Things have been really up in the air. I moved in to a new place last week and my landlady went away until yesterday. I was terrified she was going to come back and evict me, that this was all a cruel joke, that I didn't deserve good things. But that hasn't happened. She's returned and we're getting on just fine. Everything is going ok. I feel at home. Most importantly I feel safe. I did have a wobbly few days but things are better again. I need to trust God and believe things really are ok. I'm free as long as I trust God. The second I doubt, that freedom vanishes and I find myself falling back in to the safety of chains I have worked so hard to break. 
"He fills my life with good things" Psalm 103:5

Friday 3 July 2015

Out of Your Comfort Zone?

At the beginning of June I attended a Women's Conference at my church with that title. It was a challenge to think of what comfort zone I'm still sat in. I worried that I was still in the mental illness comfort zone but I'm not- although I do have to choose every day to keep away from the safety net of hiding in bed, working myself up in to an anxious mess. But that wasn't the comfort zone I really felt God poking me to deal with.

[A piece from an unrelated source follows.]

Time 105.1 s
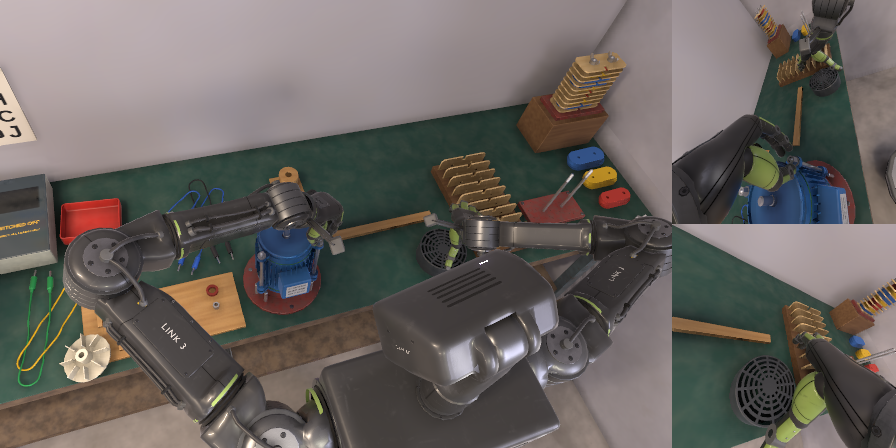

In September I will be one of 4 children's interns at my church. I chose the children's ministry because I know it, it's safe. I applied for a different area of ministry too- one that is truly out of my comfort zone. But here I am- waiting to start full-time in the children's team. And you know what? I'm actually scared. It truly is out of my comfort zone. I have maintained for MANY years that I never want to make a career out of working for children. It's something I enjoy and nothing more. It appears God has other ideas. When it comes to children's ministry, I tend to open my mouth and end up being more involved. I'm hoping over the next 12 months, God's purpose for me becomes even more evident. I find working with children on a serious level, quite difficult. It provokes anxiety in me. I worry that they laugh at me secretly, that they look at me and say "I hope I never turn out like her when I grow up" even though children tend to be the least judgemental, especially in a church situation. I'm sure my fears around this are unnecessary. I'm already a valued member of the team but yet it's still relatively uncomfortable. But maybe the low level comfort is good- and that I can be used in ways that really are far out of my comfort zone- just to test the limits.

Another thing way out of my comfort zone is admitting vulnerability and asking people for a favour. and this week I have had to do a lot of that. On Tuesday the friend I was living with implied I needed to find somewhere else to live. Initially I told my dad I was moving home and there was no other option. But then one pastor at church said she had a spare room from the end of next week that I could move in to. And then I figured it wouldn't hurt to confirm if I could still stay with a friend for the planned night coming up. And then I asked a friend if I could stay with her for a night or two also. This is completely not me. I will do anything for anyone but rarely ask for anything myself. And yet I did. And while it was completely out of my comfort zone, it has had unbelievably wonderful results. I'm going to be back weeks earlier than I ever dreamed, and I am excited. So excited. Sometimes we have to push through the difficult things to reap the amazing benefits. It is so worth it and I must remember this.